Kaala Paani : Les eaux sombres - critique du Lost avec un virus sur Netflix

Clément Costa | 21 octobre 2023
Clément Costa | 21 octobre 2023

Quelque part entre le survival et le récit de contagion, Kaala Paani : Les eaux sombres nous confine sur une île paradisiaque pour une aventure cauchemardesque. Virus mortel, manipulations et mensonges sont au cœur de la nouvelle série Netflix, aux faux airs de Lost (mais version pandémie). Et le résultat, en 7 épisodes, est plutôt amusant.

LA MORT À LA PLAGE

Alors que les différentes industries cinématographiques indiennes se font plus que jamais une place de choix dans notre paysage culturel, la promesse d’une série de contagion vue par Bollywood avait de quoi exciter notre curiosité. Le concept de Kaala Paani : Les eaux sombres est on ne peut plus simple : une maladie mystérieuse et mortelle apparaît au beau milieu des îles paradisiaques Andaman-et-Nicobar. Forcés au confinement, locaux et touristes vont tenter de survivre tant bien que mal.

Premier constat simple : la série réussit haut la main son pari technique. Les deux réalisateurs Sameer Saxena et Amit Golani parviennent parfaitement à installer un univers visuel marquant. L’atmosphère est pesante, on perçoit la chaleur moite, on ressent la soif s’installer viscéralement. Grâce à une direction artistique chirurgicale, Kaala Paani : Les eaux sombres filme les plages et les jungles indiennes avec une beauté anxiogène.

 

Kaala Paani : Les eaux sombres : photoDes plantes plus flippantes que dans Phénomènes

 

La série peut également compter sur la brillante chanteuse et compositrice Rachita Arora. Grande habituée du cinéma d’Anurag Kashyap, elle signe cette fois-ci une partition envoûtante et mystique. La bande-originale est un habile mélange de symphonie classique et de sonorités tribales plus surprenantes. Dès le générique d’ouverture, l’ambition musicale est annoncée et c’est une réussite de bout en bout.

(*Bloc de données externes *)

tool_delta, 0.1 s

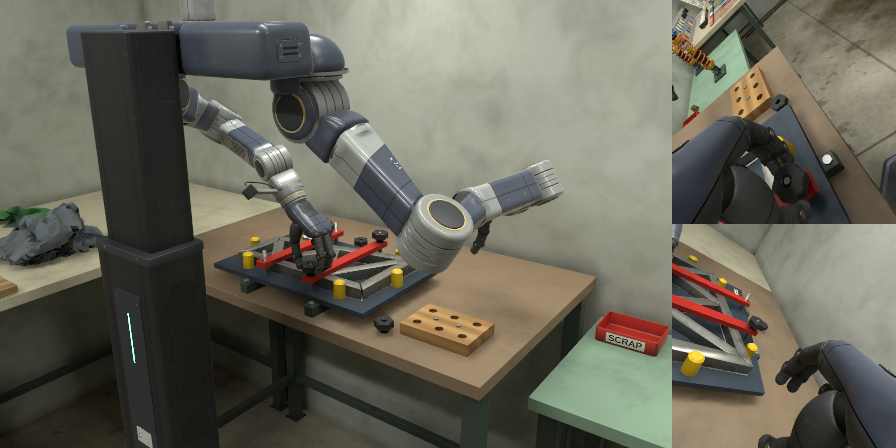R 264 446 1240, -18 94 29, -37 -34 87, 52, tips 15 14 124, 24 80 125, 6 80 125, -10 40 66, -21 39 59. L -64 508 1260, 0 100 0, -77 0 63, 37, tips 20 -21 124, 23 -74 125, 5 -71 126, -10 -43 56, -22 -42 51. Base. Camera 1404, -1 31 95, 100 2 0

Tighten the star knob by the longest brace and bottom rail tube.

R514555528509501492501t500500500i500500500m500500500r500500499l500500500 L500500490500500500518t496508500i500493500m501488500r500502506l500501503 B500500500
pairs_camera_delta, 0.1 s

Pour venir compléter ce triomphe technique, l’œuvre de Sameer Saxena et Amit Golani se repose sur des comédiens investis. Amey Wagh s’amuse comme un enfant dans son rôle de policier corrompu jusqu’à l’os et apporte avec talent quelques rares touches de légèreté. Le cinéaste Ashutosh Gowariker (Lagaan) surprend en politicien pragmatique. Mais on retiendra surtout la performance sanguine d’un Sukant Goel bouleversant de complexité et de contradictions.

 

Kaala Paani : Les eaux sombres : photoMétaphore d'un nouveau confinement

 

UNE PÉRIODE DIFFICILE

Avec une base technique irréprochable, il ne manquait plus à la série qu’une narration forte et captivante pour rejoindre le très haut du panier Netflix. Malheureusement, ça n’est pas toujours le cas. Le premier problème vient de la gestion inégale du rythme. Bien trop longs, les deux premiers épisodes ont tendance à égarer le spectateur qui peine à trouver le fil conducteur du récit.

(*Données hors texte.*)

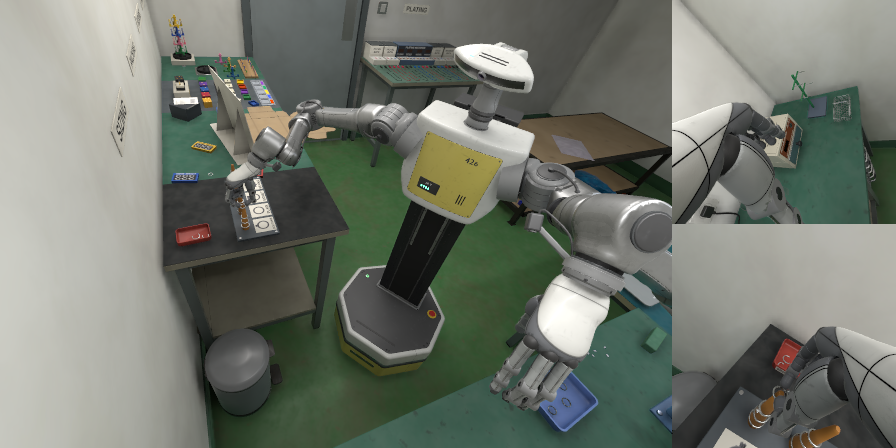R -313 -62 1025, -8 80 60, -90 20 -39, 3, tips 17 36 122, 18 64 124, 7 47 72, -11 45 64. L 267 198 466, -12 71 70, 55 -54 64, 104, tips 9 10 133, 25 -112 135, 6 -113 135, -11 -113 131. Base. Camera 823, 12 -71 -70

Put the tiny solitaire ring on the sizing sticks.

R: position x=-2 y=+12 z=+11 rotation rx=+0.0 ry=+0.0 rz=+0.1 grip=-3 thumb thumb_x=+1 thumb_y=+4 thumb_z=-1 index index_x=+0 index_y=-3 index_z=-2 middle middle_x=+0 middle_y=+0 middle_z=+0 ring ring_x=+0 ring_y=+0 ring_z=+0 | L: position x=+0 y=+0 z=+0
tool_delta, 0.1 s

À cela viennent s’ajouter des personnages toujours plus nombreux. Par facilité, la série va forcément aller vers le stéréotype pour caractériser rapidement chaque personnage. Fort heureusement, on apprend progressivement à les découvrir et l’écriture s’affine pour leur donner une plus grande complexité. Un tournant narratif va corriger le tir en milieu de saison, cependant la porte d’entrée vers cet univers est difficilement accessible.

 

Kaala Paani : Les eaux sombres : photoÇa vaut vraiment le coup d'y aller ?

 

Autre problème évident : Kaala Paani : Les eaux sombres joue sur trop de registres. On nous présente d’abord une dystopie avant d’osciller entre survival et récit de contagion. Mais les réalisateurs Sameer Saxena et Amit Golani nous plongent également dans un thriller politique, un drame familial et un pamphlet social sur le sort des tribus indigènes. Chaque piste est potentiellement passionnante cependant il était impossible de condenser de façon équilibrée autant d’idées en 7 épisodes seulement.

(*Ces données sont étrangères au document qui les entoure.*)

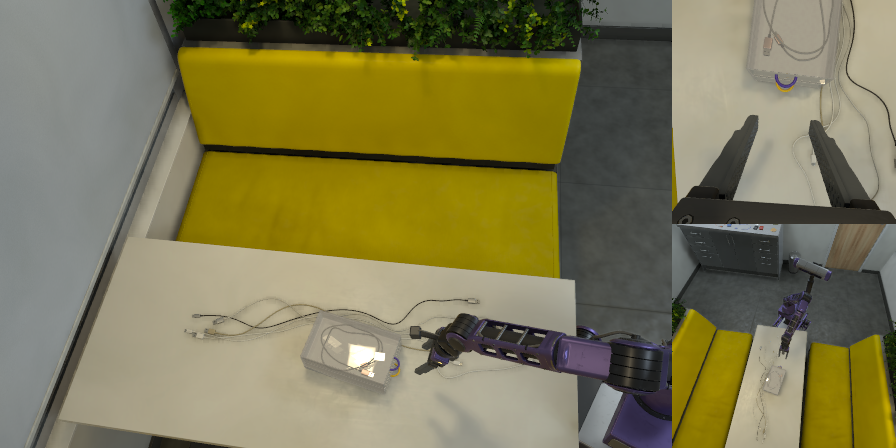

On regrettera également quelques faiblesses d’écriture. Plusieurs dialogues sonnent terriblement faux, en particulier lors d’une séquence où une petite fille dispute un vieil homme avec des mots qui sont de toute évidence pensés par des adultes. Plutôt que d’assumer un certain mystère sur ses personnages souvent troubles, la série utilise trop souvent le flash-back au point d’alourdir sa narration. Enfin, certaines facilités de scénario fragilisent l’immersion et le sentiment de réalisme.

 

Kaala Paani : Les eaux sombres : photoOn va rajouter une dixième sous-intrigue

 

LES DISPARUS

Malgré ses failles évidentes, Kaala Paani : Les eaux sombres apparaît comme une réussite globale. Une fois sa narration véritablement lancée, la série parvient à enfermer au cœur de la catastrophe en démontrant un sens inné du suspense. La deuxième partie de saison dévoile au passage un art du twist imparable. Ajoutons à ça que cet univers radical n’hésite pas à sacrifier plusieurs de ses héros en cours de route, et le contrat semble très bien rempli, entre choc et divertissement.

Si les trop nombreux registres et genres nuisent parfois à la fluidité du récit, il faut tout de même saluer les innombrables niveaux de lecture proposés. Dès le troisième épisode, il semble évident qu’on nous propose une métaphore à peine cachée de la gestion catastrophique du Covid-19 par le gouvernement indien. Et autant dire que le miroir tendu aux classes gouvernantes est tout sauf flatteur.

 

Kaala Paani : Les eaux sombres : photoLa vérité est ailleurs

 

Dans ce cadre faussement paradisiaque, les hommes d’affaires sont au-dessus des lois, les policiers sont corrompus et une poignée de politiciens égoïstes se partagent la gestion d’une crise perdue d’avance. Toutes les décisions finissent irrémédiablement par rejaillir sur les plus pauvres. La série présente ainsi un pays qui condamne ses citoyens à la prédation s’ils veulent avoir la moindre chance de s’en sortir.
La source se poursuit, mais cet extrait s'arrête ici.